Many people use unsafe, easy-to-guess passwords.

In June 2024, Kaspersky cybersecurity experts analyzed 193 million passwords, found from public sources on various darknet sites (a network of websites not accessible from search engines).

The results showed that the majority of passwords were rated as weak and insecure, making it easy for attackers to break into accounts using smart guessing algorithms. Here is an analysis of how fast attackers cracked passwords:

45% (87 million passwords) in less than 1 minute.

14% (27 million): From 1 minute to 1 hour.

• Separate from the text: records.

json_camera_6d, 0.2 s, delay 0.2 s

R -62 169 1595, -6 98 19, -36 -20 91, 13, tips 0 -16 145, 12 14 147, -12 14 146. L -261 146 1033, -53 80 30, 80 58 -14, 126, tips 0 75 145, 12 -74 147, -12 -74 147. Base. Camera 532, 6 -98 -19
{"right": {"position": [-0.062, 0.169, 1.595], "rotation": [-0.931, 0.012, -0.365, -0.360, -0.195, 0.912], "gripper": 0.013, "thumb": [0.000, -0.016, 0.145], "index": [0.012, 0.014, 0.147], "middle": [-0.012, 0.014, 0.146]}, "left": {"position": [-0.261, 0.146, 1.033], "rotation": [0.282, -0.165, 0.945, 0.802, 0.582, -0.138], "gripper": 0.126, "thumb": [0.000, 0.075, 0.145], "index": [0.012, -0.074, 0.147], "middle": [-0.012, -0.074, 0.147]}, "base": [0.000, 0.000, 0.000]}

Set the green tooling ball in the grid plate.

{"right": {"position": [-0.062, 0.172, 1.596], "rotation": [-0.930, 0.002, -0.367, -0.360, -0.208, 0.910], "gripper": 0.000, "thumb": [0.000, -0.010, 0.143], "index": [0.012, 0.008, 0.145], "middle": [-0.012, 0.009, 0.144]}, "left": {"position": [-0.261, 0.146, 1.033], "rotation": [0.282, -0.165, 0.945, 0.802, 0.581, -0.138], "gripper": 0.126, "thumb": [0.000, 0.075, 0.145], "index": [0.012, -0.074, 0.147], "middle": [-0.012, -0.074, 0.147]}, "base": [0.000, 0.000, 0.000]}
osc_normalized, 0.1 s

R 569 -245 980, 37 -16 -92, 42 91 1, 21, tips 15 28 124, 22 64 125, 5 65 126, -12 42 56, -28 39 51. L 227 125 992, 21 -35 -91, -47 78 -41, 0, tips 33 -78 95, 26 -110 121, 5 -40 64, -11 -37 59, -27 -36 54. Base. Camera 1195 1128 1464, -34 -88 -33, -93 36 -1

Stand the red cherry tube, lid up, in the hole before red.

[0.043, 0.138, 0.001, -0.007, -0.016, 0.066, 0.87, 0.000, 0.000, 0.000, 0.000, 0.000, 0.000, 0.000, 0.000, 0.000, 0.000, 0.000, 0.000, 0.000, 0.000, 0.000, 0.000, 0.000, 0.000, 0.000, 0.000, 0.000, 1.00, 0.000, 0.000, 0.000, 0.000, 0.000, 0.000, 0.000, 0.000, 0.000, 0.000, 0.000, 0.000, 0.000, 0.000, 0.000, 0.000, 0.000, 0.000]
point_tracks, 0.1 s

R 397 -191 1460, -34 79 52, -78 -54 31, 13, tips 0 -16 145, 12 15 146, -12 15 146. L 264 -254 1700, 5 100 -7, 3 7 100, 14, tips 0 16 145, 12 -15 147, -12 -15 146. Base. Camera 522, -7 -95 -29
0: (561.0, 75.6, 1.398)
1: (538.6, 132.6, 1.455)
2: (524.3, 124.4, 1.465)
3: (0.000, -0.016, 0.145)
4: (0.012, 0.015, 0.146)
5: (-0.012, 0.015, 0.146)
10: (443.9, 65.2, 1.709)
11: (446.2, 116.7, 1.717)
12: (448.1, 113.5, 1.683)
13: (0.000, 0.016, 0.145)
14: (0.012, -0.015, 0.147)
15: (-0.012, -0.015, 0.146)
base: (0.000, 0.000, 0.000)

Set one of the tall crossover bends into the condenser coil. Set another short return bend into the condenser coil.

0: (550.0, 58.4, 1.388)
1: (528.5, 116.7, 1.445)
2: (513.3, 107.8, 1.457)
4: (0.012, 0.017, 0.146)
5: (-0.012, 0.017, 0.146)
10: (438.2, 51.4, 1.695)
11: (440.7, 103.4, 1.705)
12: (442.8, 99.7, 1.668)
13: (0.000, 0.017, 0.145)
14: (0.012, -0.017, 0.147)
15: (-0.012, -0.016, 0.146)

8% (15 million): From 1 hour to 1 day.

6% (12 million): From 1 day to 1 month.

4% (8 million): From 1 month to 1 year.

Accordingly, experts believe that only 23% (equivalent to 44 million) passwords are considered secure because cracking them takes more than 1 year.

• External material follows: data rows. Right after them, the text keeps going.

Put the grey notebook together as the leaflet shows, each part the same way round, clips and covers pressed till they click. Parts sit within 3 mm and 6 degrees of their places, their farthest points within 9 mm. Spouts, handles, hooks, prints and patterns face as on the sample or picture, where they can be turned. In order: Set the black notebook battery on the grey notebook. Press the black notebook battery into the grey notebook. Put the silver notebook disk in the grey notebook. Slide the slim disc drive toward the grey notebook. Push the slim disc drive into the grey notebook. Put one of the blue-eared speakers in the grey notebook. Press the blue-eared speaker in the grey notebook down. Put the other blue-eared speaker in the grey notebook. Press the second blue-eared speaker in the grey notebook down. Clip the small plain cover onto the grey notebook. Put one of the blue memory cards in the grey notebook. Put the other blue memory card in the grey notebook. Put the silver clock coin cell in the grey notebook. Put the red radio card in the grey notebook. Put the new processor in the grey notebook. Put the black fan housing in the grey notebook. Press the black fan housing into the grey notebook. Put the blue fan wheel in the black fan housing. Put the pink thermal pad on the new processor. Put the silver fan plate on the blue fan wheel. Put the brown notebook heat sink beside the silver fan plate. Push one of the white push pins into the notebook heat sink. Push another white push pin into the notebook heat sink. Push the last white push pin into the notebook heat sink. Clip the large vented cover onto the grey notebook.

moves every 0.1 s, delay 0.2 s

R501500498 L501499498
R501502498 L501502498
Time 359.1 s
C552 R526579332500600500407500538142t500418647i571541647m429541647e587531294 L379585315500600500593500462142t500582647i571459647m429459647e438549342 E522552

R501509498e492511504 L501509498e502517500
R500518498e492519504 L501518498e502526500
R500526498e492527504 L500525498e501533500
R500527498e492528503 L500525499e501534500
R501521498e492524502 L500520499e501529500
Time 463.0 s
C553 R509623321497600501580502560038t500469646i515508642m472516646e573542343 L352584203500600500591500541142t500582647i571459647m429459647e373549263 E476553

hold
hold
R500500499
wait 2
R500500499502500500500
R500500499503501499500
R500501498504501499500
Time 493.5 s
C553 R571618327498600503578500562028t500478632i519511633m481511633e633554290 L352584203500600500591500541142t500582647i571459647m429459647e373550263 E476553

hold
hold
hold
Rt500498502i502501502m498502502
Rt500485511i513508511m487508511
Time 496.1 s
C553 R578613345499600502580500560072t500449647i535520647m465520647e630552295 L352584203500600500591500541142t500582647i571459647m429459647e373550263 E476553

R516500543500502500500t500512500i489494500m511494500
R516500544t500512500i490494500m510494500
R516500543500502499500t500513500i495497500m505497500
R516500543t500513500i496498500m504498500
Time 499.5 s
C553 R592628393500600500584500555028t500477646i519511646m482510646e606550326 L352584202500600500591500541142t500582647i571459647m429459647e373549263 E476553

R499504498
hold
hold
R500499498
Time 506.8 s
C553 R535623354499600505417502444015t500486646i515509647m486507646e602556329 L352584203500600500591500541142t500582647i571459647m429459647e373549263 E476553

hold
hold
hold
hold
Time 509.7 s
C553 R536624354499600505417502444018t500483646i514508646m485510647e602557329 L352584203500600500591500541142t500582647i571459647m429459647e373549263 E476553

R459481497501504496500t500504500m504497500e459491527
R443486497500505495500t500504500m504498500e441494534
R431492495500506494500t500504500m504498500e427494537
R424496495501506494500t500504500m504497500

In addition, the majority of passwords (57%) contain a word that can be easily found in a dictionary, which significantly reduces the strength of the password. Among the most common vocabulary strings, Kaspersky divides passwords into several groups:

Name: "ahmed", "nguyen", "kumar", "kevin", "daniel".

Popular words: "forever", "love", "google", "hacker", "gamer".

Standard passwords: "password", "qwerty12345", "admin", "12345", "team".

The analysis found that only 19% of passwords contained a combination of a strong password, including a non-dictionary word, both upper and lower case letters, as well as numbers and symbols. At the same time, the study also found that 39% of those strong passwords could still be guessed by smart algorithms in less than an hour.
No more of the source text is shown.